ALBANY, NY – Governor Andrew M. Cuomo and his top aides were again accused Friday of covering up the coronavirus death toll in state nursing homes after admitting withholding data in order to do so prevent possible investigations into government misconduct.
The latest revelations came after private statements by the governor’s chief adviser Melissa DeRosa and a series of reports and court orders that have nearly doubled the official death toll from nursing homes in the past two weeks.
The revelations have led Mr. Cuomo, a third-term Democrat, to scramble to contain the political fallout as lawmakers on both parties have called for criticism, including the expropriation of the governor’s emergency powers during the pandemic, federal and state investigations and the resignation of Ms. Cuomo DeRosa and other top officials.
In a conversation first covered by the New York Post, Ms.
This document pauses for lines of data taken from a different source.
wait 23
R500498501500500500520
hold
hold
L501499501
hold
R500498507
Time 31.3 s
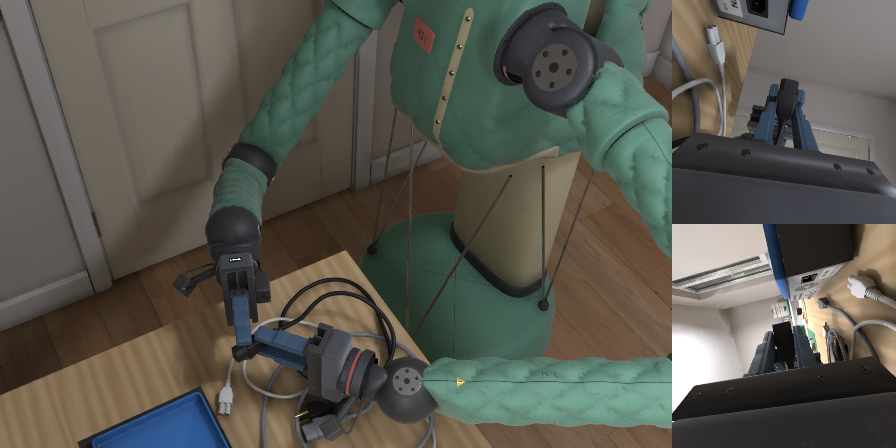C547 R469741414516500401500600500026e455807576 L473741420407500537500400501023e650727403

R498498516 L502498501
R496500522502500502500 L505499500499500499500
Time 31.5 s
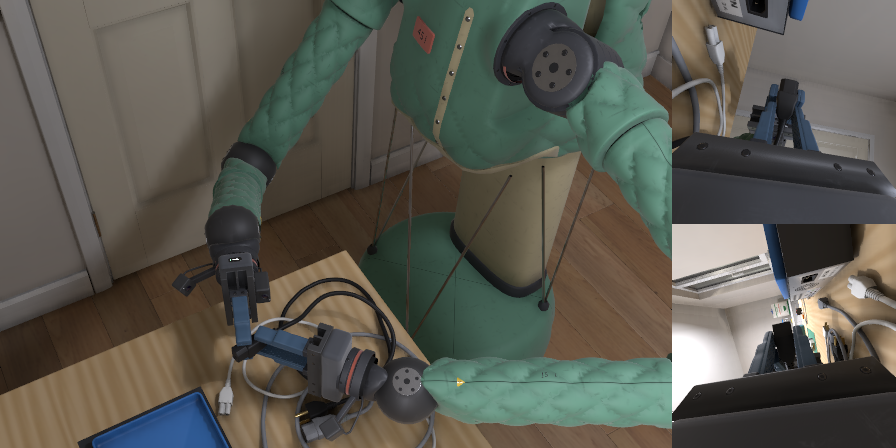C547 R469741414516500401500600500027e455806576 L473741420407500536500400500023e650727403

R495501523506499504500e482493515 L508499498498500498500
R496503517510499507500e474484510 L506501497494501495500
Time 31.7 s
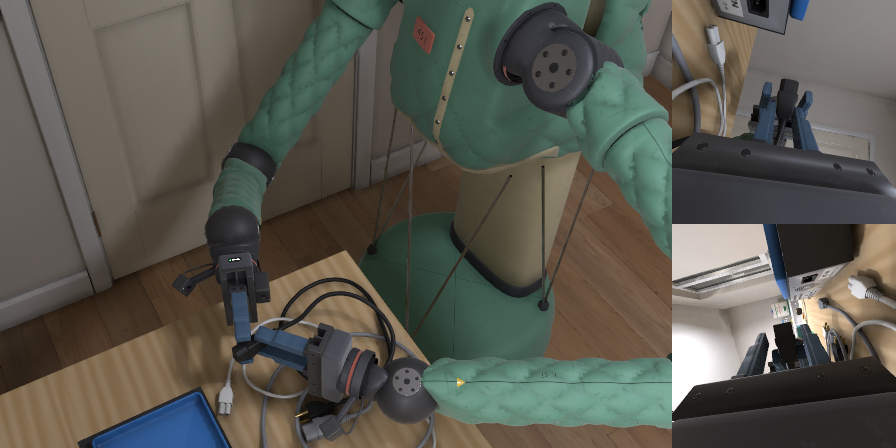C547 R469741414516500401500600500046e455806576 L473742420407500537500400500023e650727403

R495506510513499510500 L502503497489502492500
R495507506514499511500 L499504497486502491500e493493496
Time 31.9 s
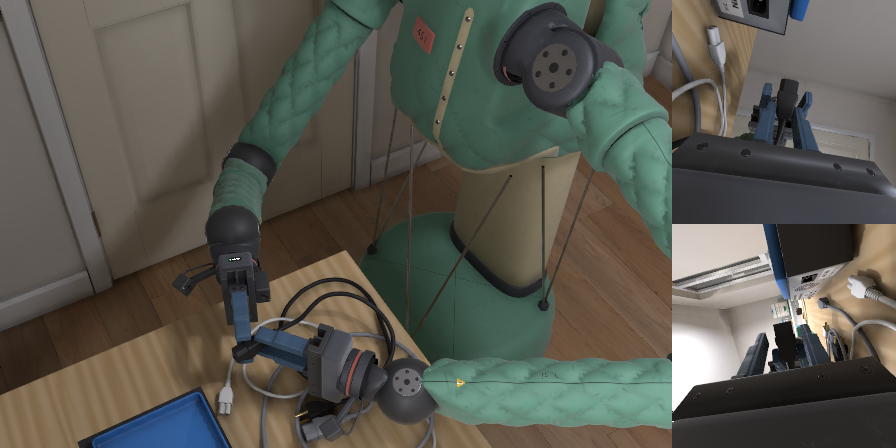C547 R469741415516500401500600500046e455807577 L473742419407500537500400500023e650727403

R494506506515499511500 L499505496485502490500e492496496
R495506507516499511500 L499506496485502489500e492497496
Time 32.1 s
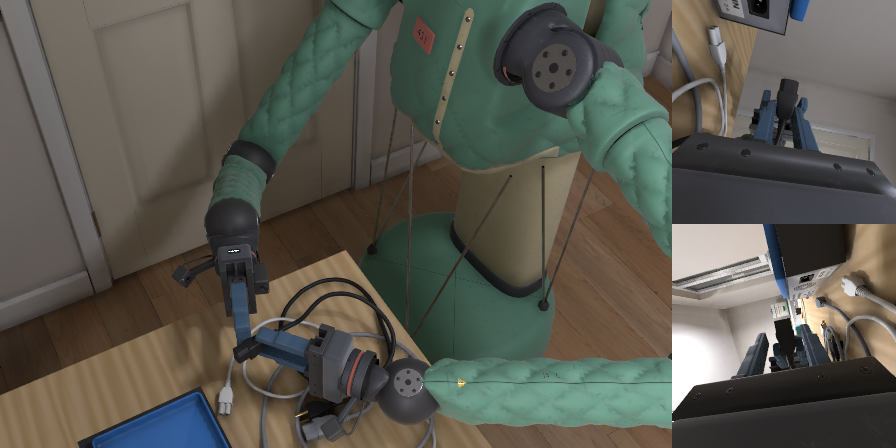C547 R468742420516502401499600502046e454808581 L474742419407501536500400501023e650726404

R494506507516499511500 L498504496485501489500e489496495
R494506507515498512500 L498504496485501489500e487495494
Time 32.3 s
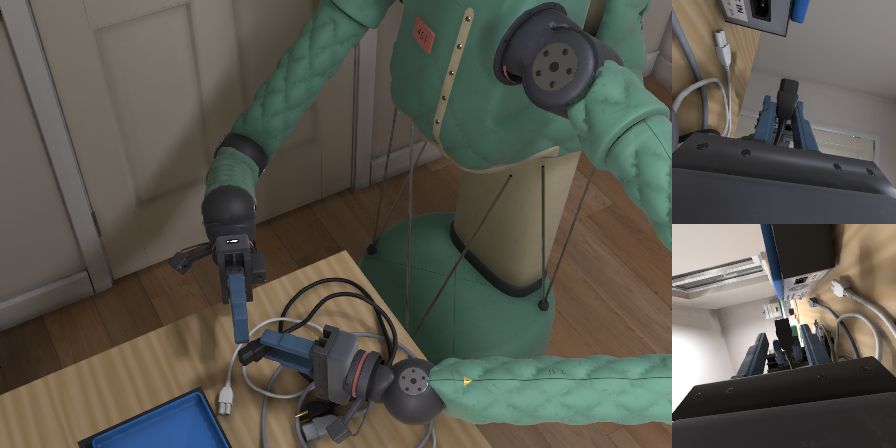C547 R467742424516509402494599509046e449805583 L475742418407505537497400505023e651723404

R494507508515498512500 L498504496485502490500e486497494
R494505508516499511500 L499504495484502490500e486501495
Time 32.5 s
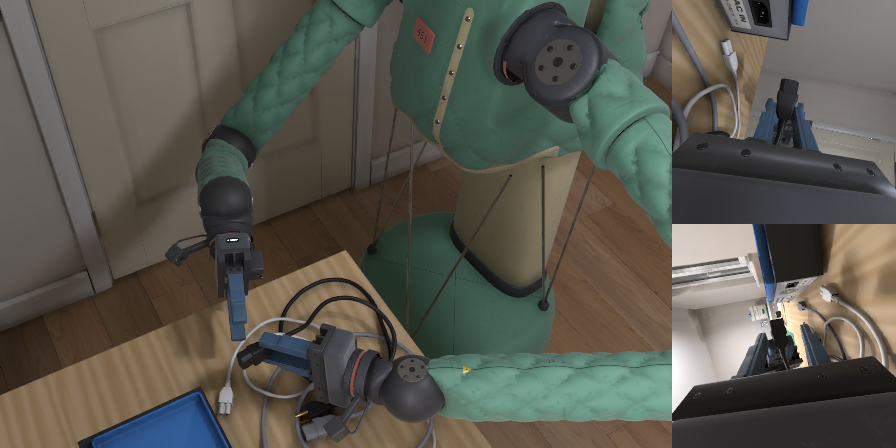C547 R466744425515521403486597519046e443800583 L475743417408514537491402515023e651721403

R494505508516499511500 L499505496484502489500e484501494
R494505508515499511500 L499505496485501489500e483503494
DeRosa told a group of top lawmakers on Wednesday during a phone call to address the situation in nursing homes that “we basically froze” after being in The Justice Department’s administration was asked for information by Trump last summer.
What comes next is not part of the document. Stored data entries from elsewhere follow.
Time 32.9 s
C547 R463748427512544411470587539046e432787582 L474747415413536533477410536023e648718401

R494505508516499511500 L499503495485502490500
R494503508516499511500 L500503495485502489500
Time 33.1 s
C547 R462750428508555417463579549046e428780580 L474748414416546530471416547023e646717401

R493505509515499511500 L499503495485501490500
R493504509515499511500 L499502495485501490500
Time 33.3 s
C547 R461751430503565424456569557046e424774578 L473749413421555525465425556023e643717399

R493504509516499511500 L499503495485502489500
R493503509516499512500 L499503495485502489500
At the same time, the governor’s office was faced with requests from state lawmakers for similar information.
“We were in a position where we weren’t sure whether what we would give to the Justice Department or what we would give you and what we say would be used against us and we would not. I’m not sure there will be an investigation, ”Ms. DeRosa told lawmakers, according to a partial transcript from the New York Times.
The news of Ms. DeRosa’s remarks sparked a number of angry denunciations, including from Mr. Cuomo’s fellow Democrats.
“This is a betrayal of public trust,” said Senator Andrew Gounardes, a Brooklyn Democrat, on Twitter. “There has to be full responsibility for what happened.”
The condemnation was made louder by Republicans who used Mr Cuomo’s performance in nursing homes – where more than 10,000 New Yorkers died during the pandemic but the state had long stalled on full data release – as evidence of duplication or even Have picked up on crime.
“It’s time to break the lies and finally uncover the full truth,” said Republican Tom Reed, a Southern Plains Republican who called for a federal investigation Thursday night.
Updated
Apr. 12, 2021, 7:44 p.m. ET
Early Friday, Ms. DeRosa, the state’s top unelected official, tried to clarify the context for her remarks, saying she was trying to explain that “we had to temporarily postpone the legislature’s request to process the federal request first . ”
“We informed the houses about it at the time,” she said, referring to the upper and lower chambers of the legislature.
She added that the administration “has been comprehensive and transparent in our responses to the DOJ and then immediately had to focus our resources on introducing the second wave and vaccine”.
“As I said when I called the legislature, we weren’t able to respond to your request as quickly as anyone would have liked,” she said.
Ms. DeRosa’s statements are revealed two weeks after a damn report from Letitia James, the attorney general who accused the Cuomo administration of coronavirus-related deaths in nursing homes by the thousands.
The report forced the state health department to release more than 3,800 previously unreported deaths of residents who died outside of a facility such as a hospital and who were not included on the official list of state nursing homes.
Since then, the death toll in New York nursing homes and long-term care facilities has risen from 12,743 at the end of February to approximately 15,000 confirmed and suspected deaths as of this week.
The government released the latest figures following a court order after a six-month battle between the Cuomo administration and the Empire Center, a conservative think tank that called for a full record of nursing home deaths under the state’s freedom of information law.
This week’s virtual meeting between Ms. DeRosa and other senior administrative officials, including Mr Cuomo’s health commissioner and budget manager, and leading democratic lawmakers in the state was intended to bridge a growing gap between the governor’s office and the legislature.
The legislature held hearings in early August on the government’s handling of the coronavirus in nursing homes, in which the legislature asked the state health commissioner Dr. Howard Zucker asked repeatedly about the full extent of nursing home-related deaths. However, lawmakers were unhappy with Mr Zucker’s failure to disclose the number of deaths of residents outside of nursing homes and long-term care facilities.
Several weeks later, the Senate and State Assembly officially wrote to the Health Department requesting these numbers and additional information.